The ProcessingJob object representing the

baselining job.

Return type

sagemaker.processing.ProcessingJob

create_monitoring_schedule(endpoint_input, record_preprocessor_script=None, post_analytics_processor_script=None, output_s3_uri=None, constraints=None, statistics=None, monitor_schedule_name=None, schedule_cron_expression=None, enable_cloudwatch_metrics=True)

Creates a monitoring schedule to monitor an Amazon SageMaker Endpoint.

If constraints and statistics are provided, or if they are able to be retrieved from a previous baselining job associated with this monitor, those will be used. If constraints and statistics cannot be automatically retrieved, baseline_inputs will be required in order to kick off a baselining job.

Parameters
  • endpoint_input (str or sagemaker.model_monitor.EndpointInput) – The endpoint to monitor. This can either be the endpoint name or an EndpointInput.

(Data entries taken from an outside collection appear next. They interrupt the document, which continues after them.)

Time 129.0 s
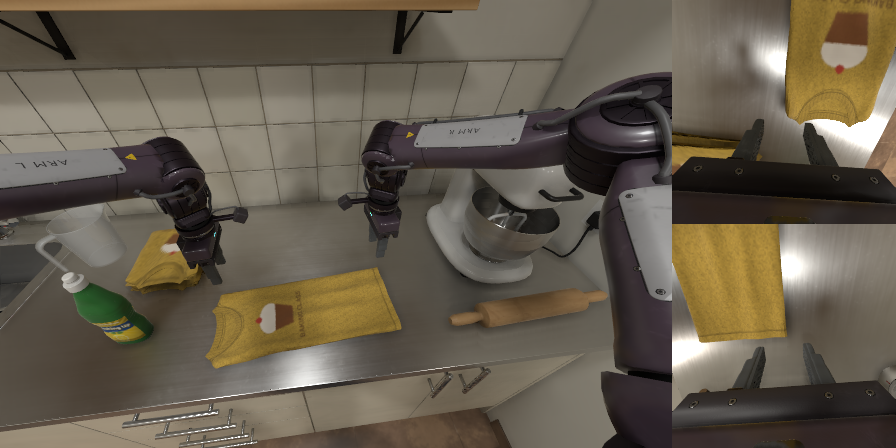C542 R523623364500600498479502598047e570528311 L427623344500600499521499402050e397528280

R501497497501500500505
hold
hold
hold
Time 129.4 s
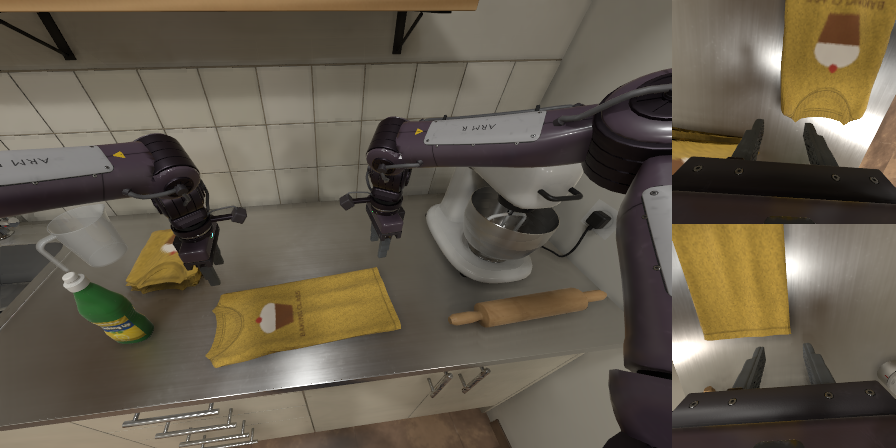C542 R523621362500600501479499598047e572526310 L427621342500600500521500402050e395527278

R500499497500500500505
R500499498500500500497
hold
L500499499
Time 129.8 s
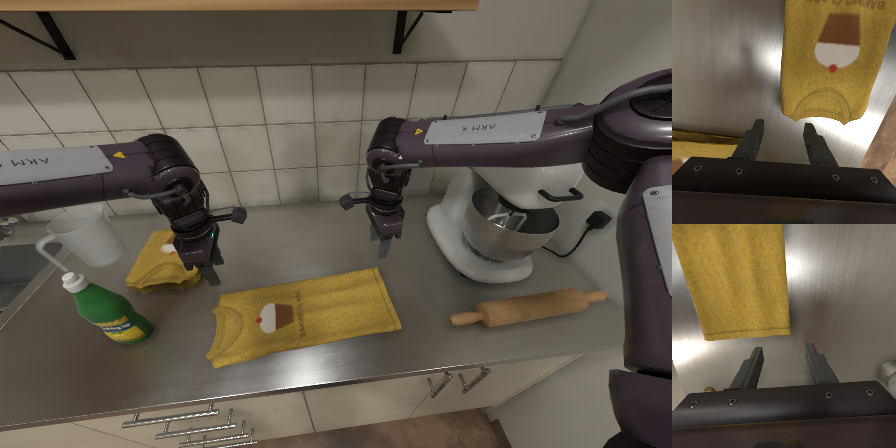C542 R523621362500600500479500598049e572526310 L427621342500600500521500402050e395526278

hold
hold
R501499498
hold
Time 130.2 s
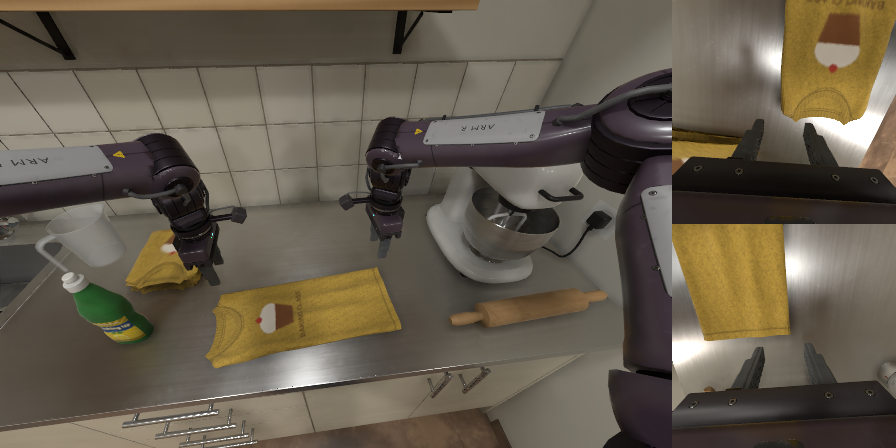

  • record_preprocessor_script (str) – The path to the record preprocessor script. This can be a local path or an S3 uri.

  • post_analytics_processor_script (str) – The path to the record post-analytics processor script. This can be a local path or an S3 uri.

  • output_s3_uri (str) – Desired S3 destination of the constraint_violations and statistics json files. Default: “s3://<default_session_bucket>/<job_name>/output”

  • constraints (sagemaker.model_monitor.Constraints or str) – If provided alongside statistics, these will be used for monitoring the endpoint. This can be a sagemaker.model_monitor.Constraints object or an s3_uri pointing to a constraints JSON file.

  • statistics (sagemaker.model_monitor.Statistic or str) – If provided alongside constraints, these will be used for monitoring the endpoint. This can be a sagemaker.model_monitor.Statistics object or an s3_uri pointing to a statistics JSON file.

  • monitor_schedule_name (str) – Schedule name. If not specified, the processor generates a default job name, based on the image name and current timestamp.

  • schedule_cron_expression (str) – The cron expression that dictates the frequency that this job run. See sagemaker.model_monitor.CronExpressionGenerator for valid expressions. Default: Daily.

  • enable_cloudwatch_metrics (bool) – Whether to publish cloudwatch metrics as part of the baselining or monitoring jobs.

update_monitoring_schedule(endpoint_input=None, record_preprocessor_script=None, post_analytics_processor_script=None, output_s3_uri=None, statistics=None, constraints=None, schedule_cron_expression=None, instance_count=None, instance_type=None, volume_size_in_gb=None, volume_kms_key=None, output_kms_key=None, max_runtime_in_seconds=None, env=None, network_config=None, enable_cloudwatch_metrics=None, role=None)

Updates the existing monitoring schedule.

Parameters
  • endpoint_input (str or sagemaker.model_monitor.EndpointInput) – The endpoint to monitor. This can either be the endpoint name or an EndpointInput.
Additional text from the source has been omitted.